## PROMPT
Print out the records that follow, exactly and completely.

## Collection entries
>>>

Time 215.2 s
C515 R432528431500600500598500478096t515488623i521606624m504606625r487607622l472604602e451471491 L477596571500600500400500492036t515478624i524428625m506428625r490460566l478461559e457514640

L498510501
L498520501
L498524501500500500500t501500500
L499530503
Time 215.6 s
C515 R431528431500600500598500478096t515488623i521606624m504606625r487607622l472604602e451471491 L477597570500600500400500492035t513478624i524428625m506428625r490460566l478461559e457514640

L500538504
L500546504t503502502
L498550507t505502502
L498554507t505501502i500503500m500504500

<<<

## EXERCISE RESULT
Time 215.2 s
C515 R432528431500600500598500478096t515488623i521606624m504606625r487607622l472604602e451471491 L477596571500600500400500492036t515478624i524428625m506428625r490460566l478461559e457514640

L498510501
L498520501
L498524501500500500500t501500500
L499530503
Time 215.6 s
C515 R431528431500600500598500478096t515488623i521606624m504606625r487607622l472604602e451471491 L477597570500600500400500492035t513478624i524428625m506428625r490460566l478461559e457514640

L500538504
L500546504t503502502
L498550507t505502502
L498554507t505501502i500503500m500504500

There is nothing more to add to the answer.